Il y est question de travail, de la place qu’il occupe dans la vie selon que l’on en ait un ou pas, c’est pareil, cela prend beaucoup de temps. D’ailleurs la dimension-temps est très importante et drôlement mise à mal selon où l’on se trouve à un moment donné.
Pendant que la première partie se déroule, des phrases ont été tirées des interventions du public, imprimées et distribuées à un moment différent dans le process et arrivent à point nommé parce que l’on a entendu beaucoup de choses sur la question, pas forcément de mauvaises ou de dures choses mais cela nous a tellement concerné que l’arrivée de « Parfois il faut prendre du temps pour respirer » retentit comme une injonction vitale, ou bien «Travailler est une expérience personnelle ».
Il trouve des choses très justes Nicolas Frize parce que toute sa démarche est réfléchie, très bien pensée en prenant appui sur les sciences sociales.
Notamment lorsqu’il dit justement que peu de personnes savent répondre à la question « Que faites-vous ?» comme s’il manque quelque chose à la question qui trouble la réponse, ce que je fais maintenant? Ce que je fais dans ma vie ? etc….

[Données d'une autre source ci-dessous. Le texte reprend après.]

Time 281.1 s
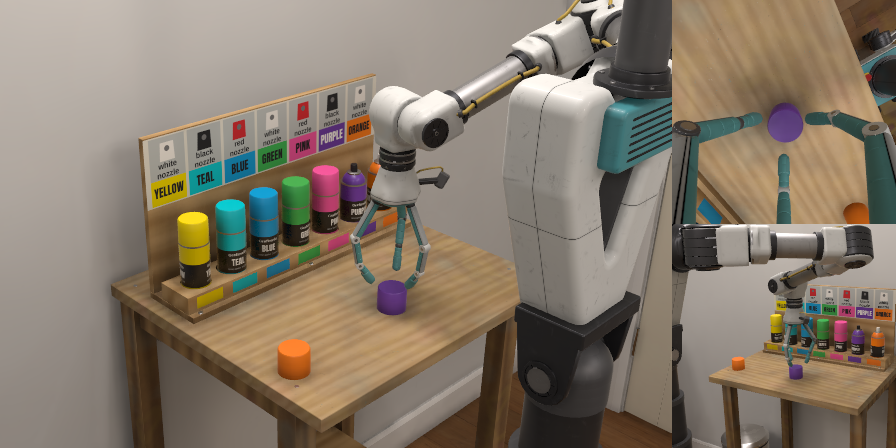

Avec des allures de légèreté, de futilité même oserait-on dire, il se trouve que ce style de déménagement bouscule notre perception, notre vécu, notre ressenti, notre projection sur le travail. Beaucoup d’auteurs, de créateurs se lancent à l’assaut de la forteresse travail, de ses évolutions à travers l’histoire et l’actualité de doctrines économiques qui façonnent non seulement notre expérience mais transforment radicalement le rapport au travail en profondeur. C’est bien simple, on n’y croit plus comme avant au travail, comme nos parents y croyaient. Le travail a changé de mission, il s’est déplacé dans la sphère de nos priorités.
ENCOURAGEONS NOS ENFANTS A DEVENIR OEUVRIER
Les notions de métier, de savoir-faire, profession, travail s’imbriquent : un métier c’est un savoir-faire, une profession une catégorie socio- professionnelle et un travail une activité économique. Comment s’y retrouver ? Quand je travaille est ce que je réfléchis ? Grande question qui suscite des réponses diversifiées selon l’automatisation générée selon le domaine occupé, selon ce qui est fait.

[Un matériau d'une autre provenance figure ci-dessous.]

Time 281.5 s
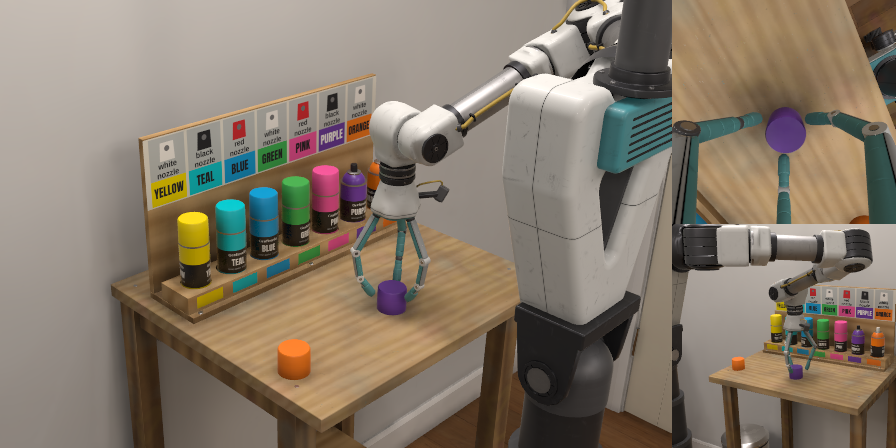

Comme ce jeune homme qui sert des cafés et qui se fait un point d’honneur à réfléchir sur la gestion de son service sinon « tu fais n’importe quoi si tu ne réfléchis pas».

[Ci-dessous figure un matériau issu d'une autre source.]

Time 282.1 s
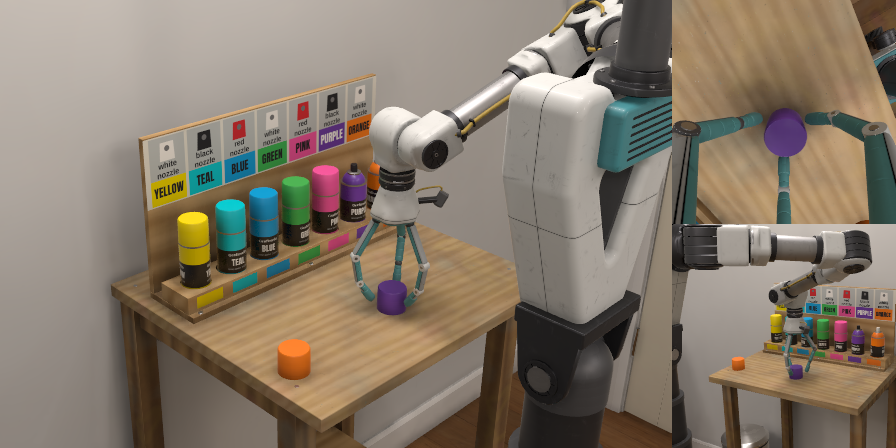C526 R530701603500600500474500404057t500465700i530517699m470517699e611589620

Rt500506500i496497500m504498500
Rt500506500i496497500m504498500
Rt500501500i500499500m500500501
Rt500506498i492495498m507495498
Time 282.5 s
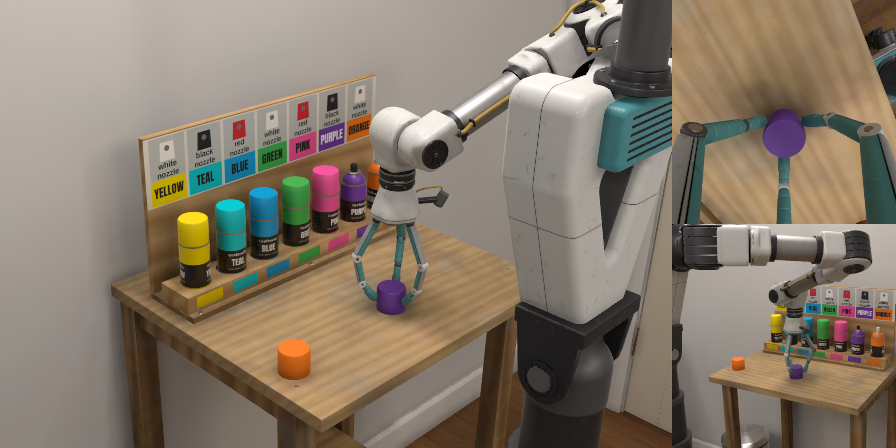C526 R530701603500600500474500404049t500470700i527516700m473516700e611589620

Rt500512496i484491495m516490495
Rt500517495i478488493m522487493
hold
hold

Avec l’arrivée de l’électronique dans la vie courante et professionnelle, on se trouve face d à des sons diffus qui ne s’arrêtent pas à commencer par le magma sonore dans un hôpital par exemple observé avec et sans le son, qui donne à penser à l’auteur que l’oreille est très présente dans le travail et plus qu’ailleurs. Malin pour un musicologue qui demandera ensuite à chaque tablée de créer une rythmique –lui dit une musique- avec une partition invisible.
C’est à partir du moment où il fait interpréter à un contre-ténor et au violoncelliste le même morceau à deux vitesses différentes que N. Frize envoie que c’est la vitesse qui est responsable du résultat au travail.
Oeuvrier de sa vie plutôt que quoi ? Plutôt que dépendant, que subordonné à, que passif, que…….tout ce qui rend aveugle et sourd, machine sans pensée, corps sans vie, âme sans réflexion, être humain sans but, sujet observant et sujet d’études.
Est-il nécessaire de préciser que dans cette aventure il n’y a pas de billetterie, pas de programme –il est distribué à la fin- pas de représentation en tant que telle, pas de comédiens même si l’ensemble est drôlement bien scénographié, très bien préparé et très bien dirigé.